Many people doubt the influence of positivity, believing hope does not prepare people for challenges in daily life – because scientific evidence demonstrates just the contrary. Treating a mental health condition is more complicated than simply learning to look on the bright side. Still, we’re not talking about adopting a super sunny persona so that your mental illness magically disappears.

You cannot think any more about a way out of mental illness than you can walk off a broken foot, but that doesn’t mean the power of positive thinking isn’t true. Just as physical therapy will help you heal from an operation or injury, it may boost your mental well-being by training your mind to think more positively in time.

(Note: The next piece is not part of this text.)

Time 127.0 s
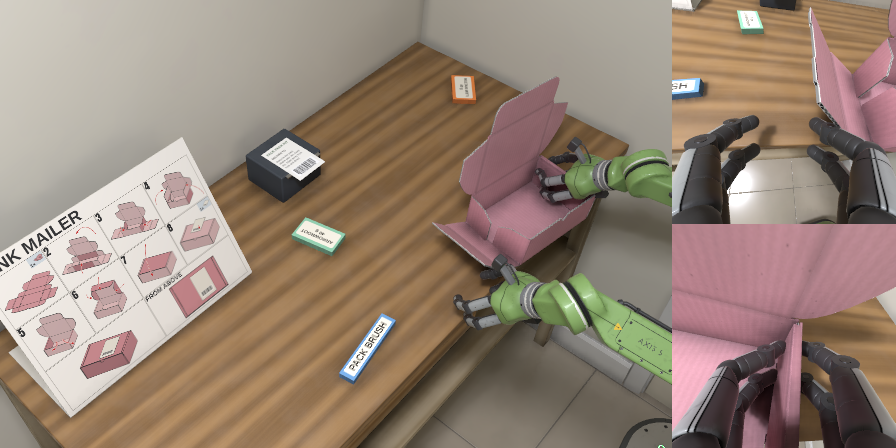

Take a break from emotional wellbeing

Remember that all emotions, whether positive or negative, are adaptive in the right circumstances. The key to unleashing the power of positivity is finding a balance between the two. That doesn’t mean feeling guilty when you find yourself locked in a negative thought spiral or shaming yourself for not being able to think positively. Instead, try to treat positivity as a mental wellbeing break – a chance to restore yourself away from negative influences in your life, even if they arise in your brain.

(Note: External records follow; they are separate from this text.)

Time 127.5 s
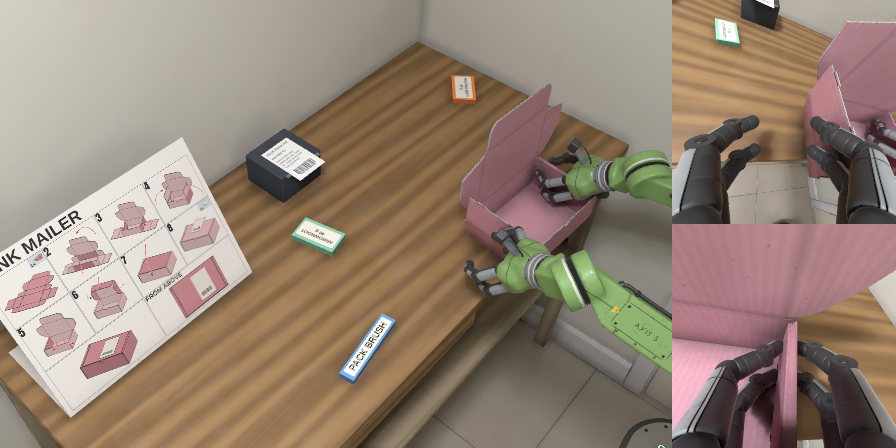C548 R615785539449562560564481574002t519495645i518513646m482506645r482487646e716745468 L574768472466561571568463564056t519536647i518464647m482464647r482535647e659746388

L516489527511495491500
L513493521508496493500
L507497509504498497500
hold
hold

A positive mindset improves physical wellbeing

One way to improve your mental health is to improve your physical health. You might not realize this, but the way you think impacts your physical health. People who tend to have a positive attitude reap the benefits of better physical health. Here are some of the ways being an optimist can make you healthier:

  • People who focus on the positive tend to live longer than those who would describe their glass as half-empty.
  • Optimists have less overall inflammation than pessimists.
  • People who have a positive attitude get better sleep, eat better, and exercise more than those who have a negative attitude. All of these self-care activities lend to better physical and mental health. For example, sleep deficiency can be linked to anxiety and getting enough exercise. It has been proven to reduce the symptoms of depression and anxiety.
positive mindset

A positive mindset improves the wellbeing of the mind

Approximately one in five adults suffers from a mental health issue like anxiety or depression at any given time. While a positive outlook can’t prevent all mental health conditions, it can reduce your risk of developing depression, overthinking, and anxiety. One reason for this is that by focusing on the good things that happen. You naturally spend less time dwelling on the bad things and ruminating about the less pleasant part of life. Everyone goes through hard times; those who tend to be optimistic often get through them more easily.

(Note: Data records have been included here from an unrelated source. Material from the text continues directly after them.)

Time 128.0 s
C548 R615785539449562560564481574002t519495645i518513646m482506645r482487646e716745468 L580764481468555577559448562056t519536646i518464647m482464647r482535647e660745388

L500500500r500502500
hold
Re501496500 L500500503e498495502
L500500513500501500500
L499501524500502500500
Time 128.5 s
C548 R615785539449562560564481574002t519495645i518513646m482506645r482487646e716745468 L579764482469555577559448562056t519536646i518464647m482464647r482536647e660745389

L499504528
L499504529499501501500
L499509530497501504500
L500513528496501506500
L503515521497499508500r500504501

If you do develop depression or anxiety, and you have cognitive behavioural therapy, your therapist will likely walk you through ways that you can focus on some of the positives of whatever situations you are dealing with. If you do this as a matter of habit, it can make overcoming these mental health issues easier and allow you to recover more quickly. People with a more positive mindset are also likely to use healthy coping mechanisms rather than rely on substance use/abuse or overeating to deal with setbacks.

positive mindsets

A Positive Attitude Improves Your Relationships

Having a positive frame of mind can also help you cultivate relationships. Some of this is intuitive: Would you rather hang around with someone who had a sunny disposition or someone who always saw the clouds but never the silver linings? You probably already know that smiling is contagious; those who look happier and focus on the positive tend to have more friends. A positive attitude can also help you get through difficulties with your spouse or partner. All of this can equal more supportive and intimate relationships, which, in turn, can improve your mental health.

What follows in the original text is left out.